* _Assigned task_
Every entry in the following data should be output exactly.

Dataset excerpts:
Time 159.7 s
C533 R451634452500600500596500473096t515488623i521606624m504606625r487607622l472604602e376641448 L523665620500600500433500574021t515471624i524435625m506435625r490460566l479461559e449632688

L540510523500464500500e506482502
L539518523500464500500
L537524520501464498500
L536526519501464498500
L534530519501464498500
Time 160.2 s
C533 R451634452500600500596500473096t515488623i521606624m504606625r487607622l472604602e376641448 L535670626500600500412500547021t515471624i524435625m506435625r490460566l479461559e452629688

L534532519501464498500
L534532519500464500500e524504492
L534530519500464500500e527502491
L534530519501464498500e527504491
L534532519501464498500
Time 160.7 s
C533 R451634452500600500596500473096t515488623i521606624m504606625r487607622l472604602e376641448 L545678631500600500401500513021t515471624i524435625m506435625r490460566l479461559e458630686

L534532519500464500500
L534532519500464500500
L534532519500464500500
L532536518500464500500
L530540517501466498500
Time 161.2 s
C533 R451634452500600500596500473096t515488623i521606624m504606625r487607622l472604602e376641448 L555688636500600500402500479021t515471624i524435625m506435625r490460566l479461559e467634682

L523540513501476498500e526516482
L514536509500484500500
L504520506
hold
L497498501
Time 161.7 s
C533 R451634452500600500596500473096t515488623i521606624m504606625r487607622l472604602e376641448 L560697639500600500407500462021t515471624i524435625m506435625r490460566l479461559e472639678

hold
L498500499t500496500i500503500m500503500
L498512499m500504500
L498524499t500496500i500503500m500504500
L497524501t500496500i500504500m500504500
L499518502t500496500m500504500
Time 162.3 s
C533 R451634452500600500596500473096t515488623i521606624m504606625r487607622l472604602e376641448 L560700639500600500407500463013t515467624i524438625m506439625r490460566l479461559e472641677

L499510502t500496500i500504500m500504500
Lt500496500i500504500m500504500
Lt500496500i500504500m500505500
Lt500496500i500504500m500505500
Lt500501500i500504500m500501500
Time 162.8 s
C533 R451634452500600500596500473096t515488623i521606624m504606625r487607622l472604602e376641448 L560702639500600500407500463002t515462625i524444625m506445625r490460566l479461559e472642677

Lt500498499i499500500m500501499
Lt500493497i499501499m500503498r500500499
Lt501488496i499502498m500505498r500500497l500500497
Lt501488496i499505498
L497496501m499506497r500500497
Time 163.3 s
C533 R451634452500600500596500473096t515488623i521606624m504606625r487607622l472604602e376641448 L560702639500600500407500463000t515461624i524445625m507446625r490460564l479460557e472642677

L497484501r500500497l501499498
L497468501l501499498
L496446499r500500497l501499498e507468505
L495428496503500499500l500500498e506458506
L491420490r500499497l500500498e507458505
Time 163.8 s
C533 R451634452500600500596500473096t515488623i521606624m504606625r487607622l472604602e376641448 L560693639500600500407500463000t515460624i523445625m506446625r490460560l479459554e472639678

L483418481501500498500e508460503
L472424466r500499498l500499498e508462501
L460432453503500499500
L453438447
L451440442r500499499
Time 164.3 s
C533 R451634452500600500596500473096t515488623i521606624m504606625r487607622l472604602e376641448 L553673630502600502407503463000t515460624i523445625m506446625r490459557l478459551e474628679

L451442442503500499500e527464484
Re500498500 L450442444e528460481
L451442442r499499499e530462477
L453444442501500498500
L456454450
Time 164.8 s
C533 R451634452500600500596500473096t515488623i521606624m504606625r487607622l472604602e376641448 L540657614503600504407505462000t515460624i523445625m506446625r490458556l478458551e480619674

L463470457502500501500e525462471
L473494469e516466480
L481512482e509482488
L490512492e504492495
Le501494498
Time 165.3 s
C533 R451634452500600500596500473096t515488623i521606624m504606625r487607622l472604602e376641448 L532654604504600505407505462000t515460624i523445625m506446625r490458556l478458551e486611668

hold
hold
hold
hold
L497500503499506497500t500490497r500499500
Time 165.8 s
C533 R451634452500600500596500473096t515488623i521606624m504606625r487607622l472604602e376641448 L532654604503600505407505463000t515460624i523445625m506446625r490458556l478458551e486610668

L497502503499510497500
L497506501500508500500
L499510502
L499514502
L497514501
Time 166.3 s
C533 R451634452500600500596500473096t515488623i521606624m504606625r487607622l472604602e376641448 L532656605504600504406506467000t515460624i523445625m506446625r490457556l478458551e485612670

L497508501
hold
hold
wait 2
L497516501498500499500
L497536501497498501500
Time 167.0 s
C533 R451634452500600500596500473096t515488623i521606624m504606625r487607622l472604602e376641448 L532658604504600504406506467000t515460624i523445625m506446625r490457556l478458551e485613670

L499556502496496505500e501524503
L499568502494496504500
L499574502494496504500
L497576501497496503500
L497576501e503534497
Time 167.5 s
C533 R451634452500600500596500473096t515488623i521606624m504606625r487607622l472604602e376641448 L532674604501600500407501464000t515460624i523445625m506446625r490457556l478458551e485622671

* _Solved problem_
Time 159.7 s
C533 R451634452500600500596500473096t515488623i521606624m504606625r487607622l472604602e376641448 L523665620500600500433500574021t515471624i524435625m506435625r490460566l479461559e449632688

L540510523500464500500e506482502
L539518523500464500500
L537524520501464498500
L536526519501464498500
L534530519501464498500
Time 160.2 s
C533 R451634452500600500596500473096t515488623i521606624m504606625r487607622l472604602e376641448 L535670626500600500412500547021t515471624i524435625m506435625r490460566l479461559e452629688

L534532519501464498500
L534532519500464500500e524504492
L534530519500464500500e527502491
L534530519501464498500e527504491
L534532519501464498500
Time 160.7 s
C533 R451634452500600500596500473096t515488623i521606624m504606625r487607622l472604602e376641448 L545678631500600500401500513021t515471624i524435625m506435625r490460566l479461559e458630686

L534532519500464500500
L534532519500464500500
L534532519500464500500
L532536518500464500500
L530540517501466498500
Time 161.2 s
C533 R451634452500600500596500473096t515488623i521606624m504606625r487607622l472604602e376641448 L555688636500600500402500479021t515471624i524435625m506435625r490460566l479461559e467634682

L523540513501476498500e526516482
L514536509500484500500
L504520506
hold
L497498501
Time 161.7 s
C533 R451634452500600500596500473096t515488623i521606624m504606625r487607622l472604602e376641448 L560697639500600500407500462021t515471624i524435625m506435625r490460566l479461559e472639678

hold
L498500499t500496500i500503500m500503500
L498512499m500504500
L498524499t500496500i500503500m500504500
L497524501t500496500i500504500m500504500
L499518502t500496500m500504500
Time 162.3 s
C533 R451634452500600500596500473096t515488623i521606624m504606625r487607622l472604602e376641448 L560700639500600500407500463013t515467624i524438625m506439625r490460566l479461559e472641677

L499510502t500496500i500504500m500504500
Lt500496500i500504500m500504500
Lt500496500i500504500m500505500
Lt500496500i500504500m500505500
Lt500501500i500504500m500501500
Time 162.8 s
C533 R451634452500600500596500473096t515488623i521606624m504606625r487607622l472604602e376641448 L560702639500600500407500463002t515462625i524444625m506445625r490460566l479461559e472642677

Lt500498499i499500500m500501499
Lt500493497i499501499m500503498r500500499
Lt501488496i499502498m500505498r500500497l500500497
Lt501488496i499505498
L497496501m499506497r500500497
Time 163.3 s
C533 R451634452500600500596500473096t515488623i521606624m504606625r487607622l472604602e376641448 L560702639500600500407500463000t515461624i524445625m507446625r490460564l479460557e472642677

L497484501r500500497l501499498
L497468501l501499498
L496446499r500500497l501499498e507468505
L495428496503500499500l500500498e506458506
L491420490r500499497l500500498e507458505
Time 163.8 s
C533 R451634452500600500596500473096t515488623i521606624m504606625r487607622l472604602e376641448 L560693639500600500407500463000t515460624i523445625m506446625r490460560l479459554e472639678

L483418481501500498500e508460503
L472424466r500499498l500499498e508462501
L460432453503500499500
L453438447
L451440442r500499499
Time 164.3 s
C533 R451634452500600500596500473096t515488623i521606624m504606625r487607622l472604602e376641448 L553673630502600502407503463000t515460624i523445625m506446625r490459557l478459551e474628679

L451442442503500499500e527464484
Re500498500 L450442444e528460481
L451442442r499499499e530462477
L453444442501500498500
L456454450
Time 164.8 s
C533 R451634452500600500596500473096t515488623i521606624m504606625r487607622l472604602e376641448 L540657614503600504407505462000t515460624i523445625m506446625r490458556l478458551e480619674

L463470457502500501500e525462471
L473494469e516466480
L481512482e509482488
L490512492e504492495
Le501494498
Time 165.3 s
C533 R451634452500600500596500473096t515488623i521606624m504606625r487607622l472604602e376641448 L532654604504600505407505462000t515460624i523445625m506446625r490458556l478458551e486611668

hold
hold
hold
hold
L497500503499506497500t500490497r500499500
Time 165.8 s
C533 R451634452500600500596500473096t515488623i521606624m504606625r487607622l472604602e376641448 L532654604503600505407505463000t515460624i523445625m506446625r490458556l478458551e486610668

L497502503499510497500
L497506501500508500500
L499510502
L499514502
L497514501
Time 166.3 s
C533 R451634452500600500596500473096t515488623i521606624m504606625r487607622l472604602e376641448 L532656605504600504406506467000t515460624i523445625m506446625r490457556l478458551e485612670

L497508501
hold
hold
wait 2
L497516501498500499500
L497536501497498501500
Time 167.0 s
C533 R451634452500600500596500473096t515488623i521606624m504606625r487607622l472604602e376641448 L532658604504600504406506467000t515460624i523445625m506446625r490457556l478458551e485613670

L499556502496496505500e501524503
L499568502494496504500
L499574502494496504500
L497576501497496503500
L497576501e503534497
Time 167.5 s
C533 R451634452500600500596500473096t515488623i521606624m504606625r487607622l472604602e376641448 L532674604501600500407501464000t515460624i523445625m506446625r490457556l478458551e485622671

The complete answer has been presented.